Hesabım
    Dehşet Gezegeni
    BEYAZPERDE ELEŞTİRİSİ
    3,5
    İyi
    Dehşet Gezegeni

    Dehşet Gezegeni’nden Kaçış

    Yazar: Serdar Kökçeoğlu

    Eğer tür sinemasının kıdemli isimlerinden John Carpenter, Lloyd Kaufman’ın ucuz ve eğlenceli korku filmleri şirketi 'Troma' hesabına bir film çekseydi, herhalde ortaya aşağı yukarı Dehşet Gezegeni gibi bir film çıkardı. 'Grindhouse' projesinin geç gelen yarısı Dehşet Gezegeni bir Robert Rodriguez filminden çok eğlenceli bir Carpenter parodisi gibi duruyor. Quentin Tarantino, Grindhouse için çektiği Ölüm Geçirmez’in özellikle ikinci yarısında tam bir Tarantino eğlencesi sunmuştu; Rodriguez projenin ruhuna daha fazla sadık kalmayı tercih ederek katıksız bir istismar sineması örneği ortaya çıkarıyor. Bu anlamda eksiği yok fazlası var diyebiliriz, midesi hassas olanları şimdiden uyaralım.

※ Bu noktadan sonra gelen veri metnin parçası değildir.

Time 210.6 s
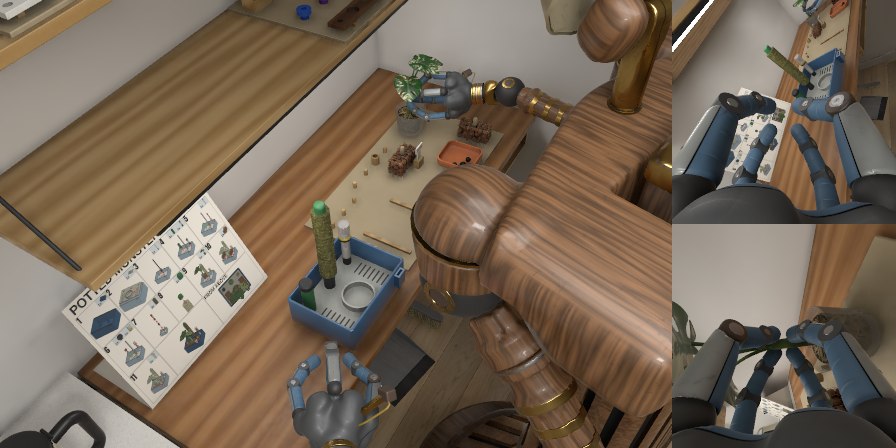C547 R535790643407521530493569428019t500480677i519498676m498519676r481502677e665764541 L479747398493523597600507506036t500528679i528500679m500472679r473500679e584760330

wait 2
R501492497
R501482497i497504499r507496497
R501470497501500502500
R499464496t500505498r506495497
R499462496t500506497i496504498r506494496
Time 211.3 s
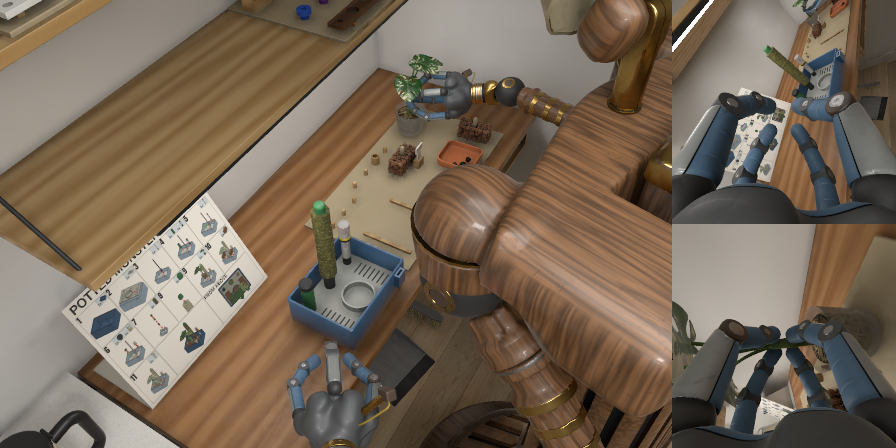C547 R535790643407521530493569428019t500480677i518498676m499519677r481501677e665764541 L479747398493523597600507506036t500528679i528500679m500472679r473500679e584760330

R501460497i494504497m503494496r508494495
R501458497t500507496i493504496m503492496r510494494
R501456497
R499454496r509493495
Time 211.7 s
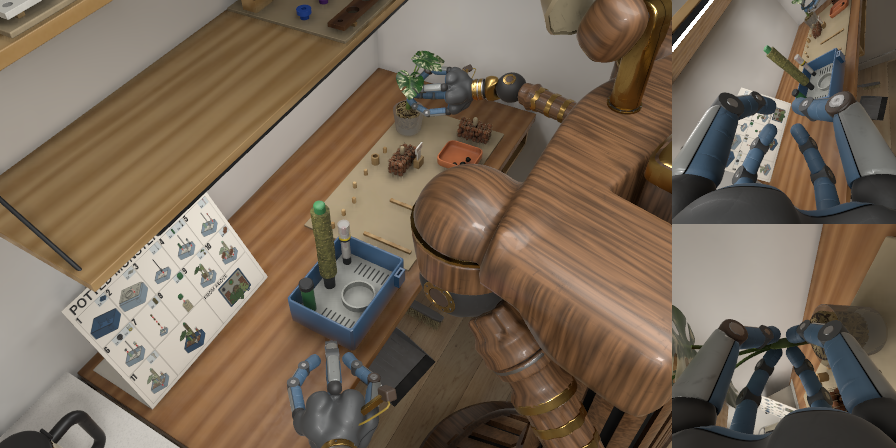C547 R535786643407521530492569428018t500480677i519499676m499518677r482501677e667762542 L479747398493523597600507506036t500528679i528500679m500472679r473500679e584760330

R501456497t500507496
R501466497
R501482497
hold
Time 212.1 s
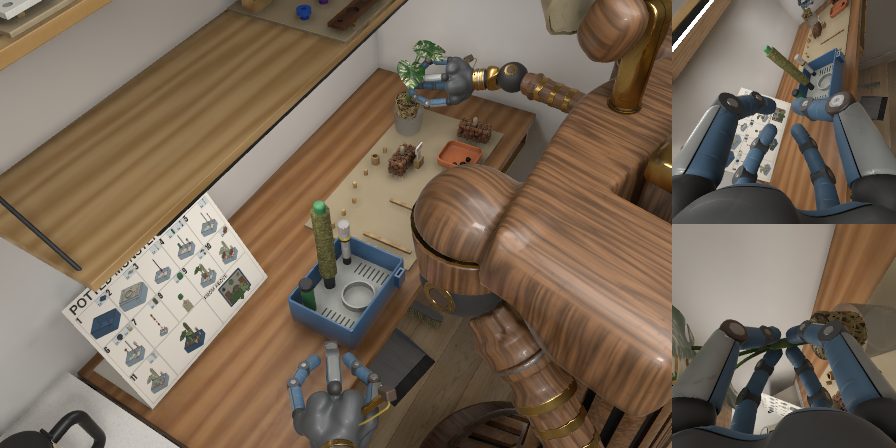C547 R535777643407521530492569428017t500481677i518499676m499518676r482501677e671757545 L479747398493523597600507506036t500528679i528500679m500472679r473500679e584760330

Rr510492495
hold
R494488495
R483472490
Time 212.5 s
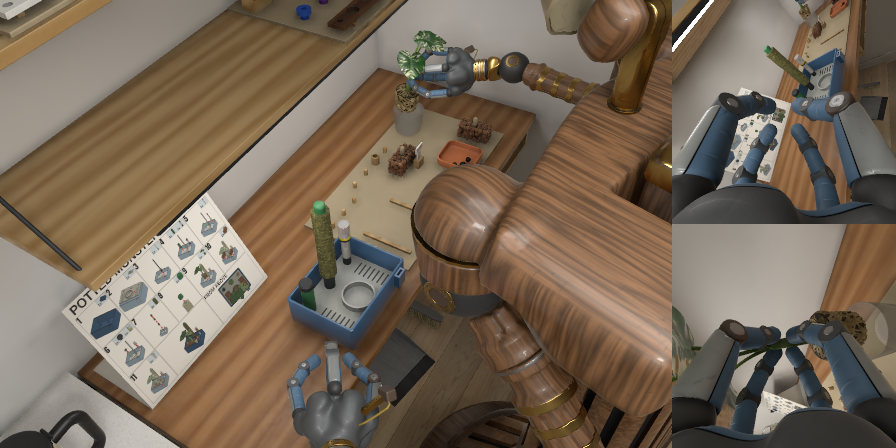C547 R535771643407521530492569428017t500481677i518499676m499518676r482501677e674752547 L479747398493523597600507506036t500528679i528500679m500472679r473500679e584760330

    28 Hafta Sonra’nın politik göndermeleri ile iyice bir ciddiyet kazanan zombiler Dehşet Gezegeni’nde daha çok Troma gezegeninden fırlayıp gelmiş ıslak canavarlar olarak karşımıza çıkıyor. Gizemli kahraman, bilim adamı, dansçı, doktor, çocuk bakıcısı, ızgaracı gibi farklı kimliklere ve mesleklere sahip olan bir grup insan, askeri denemelerin kontrolden çıkması sonucu yayılan gazlı bir virüsten kaçmaya çalışıyorlar. Rodriguez’in türün klişelerini kucaklayan hikayesi George Romero ve John Carpenter klasiklerine sayısız göndermelerle dolu. Sette yönetmene ilham veren John Carpenter müzikleri filmin soundtrack’inde de ufak değişikliklerle karşımıza çıkarak sürpriz yapıyor.

    Eğer Tarantino ve Rodriguez ikilisinin öncelikli amacının izleyicilere nostaljik ve eksantrik bir eğlence sunmak olduğunu kabul edersek, bu görevi Rodriguez’in başarıyla yerine getirdiğini ve ortağına bu açıdan fark bile attığını söyleyebiliriz. En azından Ölüm Geçirmez sonlara doğru ilginçliğini yitirerek sıradanlaşırken, Dehşet Gezegeni ikinci yarıda filmin aksiyonunu bir hayli yükseltiyor. Fakat eğlence tarafını bir yana bırakıp iki filmi yaratıcılık açısından karşılaştırdığımızda; Tarantino’nun istismar sinemasının klişeleriyle oynayan, onları klasik Tarantino diyaloglarıyla süsleyerek farklılaştıran filmi kısmen daha yaratıcıydı.

    Robert Rodriguez’in yetenekli bir sinemacı olduğuna hiç şüphe yok, şüphesiz Tarantino’nun da desteği ile yönetmen sinema dünyasında son derece önemli bir yer edindi. Fakat El Mariachi (Gitarım ve Silahım) gibi son derece ilginç ve dahice komik bir filme imza atan yönetmenin, kısaca 'Carpenter-Troma' karışımı diye özetlenebilecek bir filmle karşımıza gelmesini yadırgamamak da mümkün değil. En azından yönetmenin sinemasını takip eden izleyicilerin bu filmle tatmin olmayacaklarını söyleyebiliriz.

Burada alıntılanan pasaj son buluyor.